The labor shortages we feel now will become worse. The trend toward fewer people also means fewer customers, which could lead to small-business closures and other consequences. The Hudson Valley has been very successful at attracting businesses to the region over the past 20 years, but local, national and international companies will not continue to set roots in the region if we do not have an ample supply of well-trained workers.
Our people shortage will pressure school districts to close additional buildings as enrollments drop, and stretch thin the group of volunteers who serve in our fire districts, ambulance corps, and Little Leagues. Our aging population in the Hudson Valley means that more and more people need healthcare services, but our shrinking workforce is yielding fewer and fewer people to work in that industry, creating a tension between demand for healthcare and the supply of people to work as nurses, doctors and lab techs.
Paired with our housing crisis and climate change, the great people shortage will likely be the defining challenge for the Hudson Valley over the next two decades. The solutions are not easy, obvious, or guaranteed to work, but there are some common-sense actions that require the attention of our leaders in every corner of civic society.

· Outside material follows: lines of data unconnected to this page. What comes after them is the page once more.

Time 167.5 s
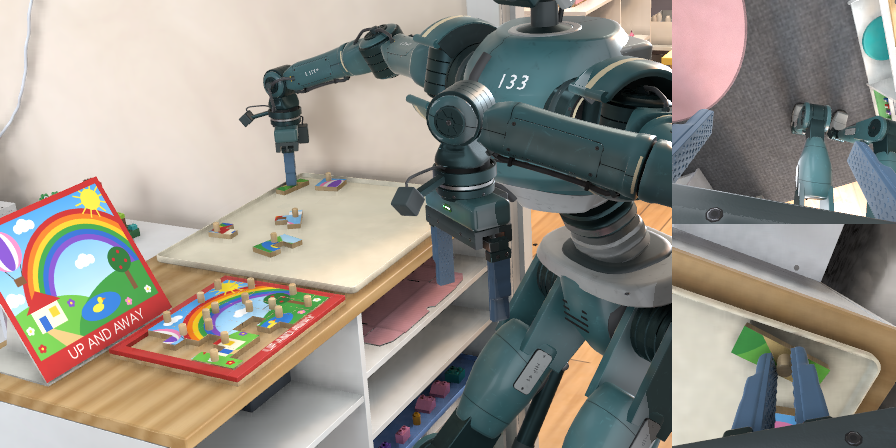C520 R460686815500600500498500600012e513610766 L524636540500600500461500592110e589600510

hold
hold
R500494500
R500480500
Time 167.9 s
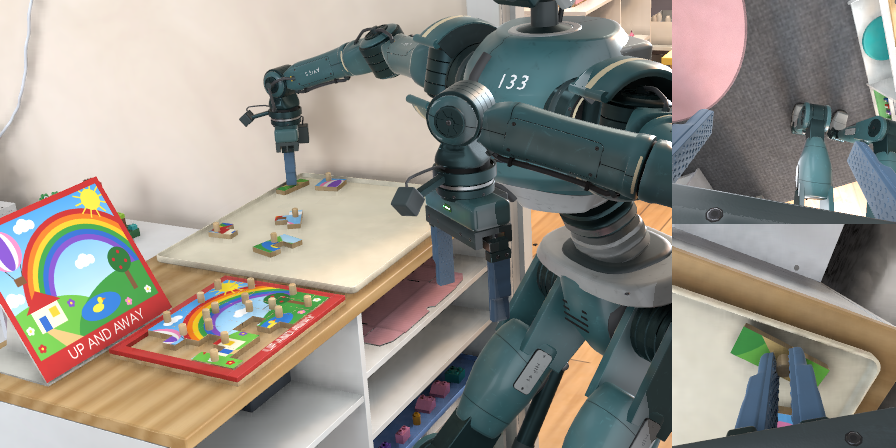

Housing is imperative. We do not have enough housing. The housing we have is too expensive for most of our neighbors. And our local codes and review processes make it very difficult to build more of the housing we direly need. Unless we can unlock the market and incentivize the development of housing for people across the entire spectrum of income and need, our people will continue to move to other places that offer affordable apartments and starter homes. Both are endangered housing species that are nearing extinction in the Hudson Valley.
Taxes are a second challenge. People who move just over the border to neighboring states save anywhere from $2,800 to $4,000 on property taxes for a home valued at $400,000. Those who move south save $6,400-$8,000. New York has not entertained a serious discussion about property taxes since state lawmakers adopted a tax cap more than a decade ago. People who care about their wallets are voting with their feet and going elsewhere.
Two other opportunities hold some promise.
Higher education is the second largest industry cluster in the Hudson Valley. Tens of thousands of young people come to study at our colleges and universities every year, but the region does not have a coherent plan to reach those young people, introduce them to jobs in the region, and convince them to stay. Empire State Development, SUNY, I LOVE NY, and workforce experts should collaborate on a comprehensive plan to keep college students here and connect them with employers who need them.
As we confront our people shortage, it is also important to acknowledge that births, migration, and immigration are the only three factors that can flatten our downward trend. Experts interviewed for our research took a particular interest in immigration. With births steadily lower and migration pointing outward for more than two decades, immigration might be our only chance to fill the widening gap in our labor force. It is frustrating we have no state or local control over immigration, but we should certainly pester our federal representatives to work toward a more rational, organized system that could bring the next generation of immigrant Americans into our region.
I will admit it. The data looks gloomy.
I remember once listening to a radio interview with an economist who said that people should never avoid bad news about their health or their finances. It is a cruel coincidence that human nature is to avoid both.
We cannot let that happen in the Hudson Valley. The great people shortage drives directly to the core of our regional health and economy in too many ways. Let’s see these trends with open eyes and open minds, and work together on evidence-based solutions that can alleviate them.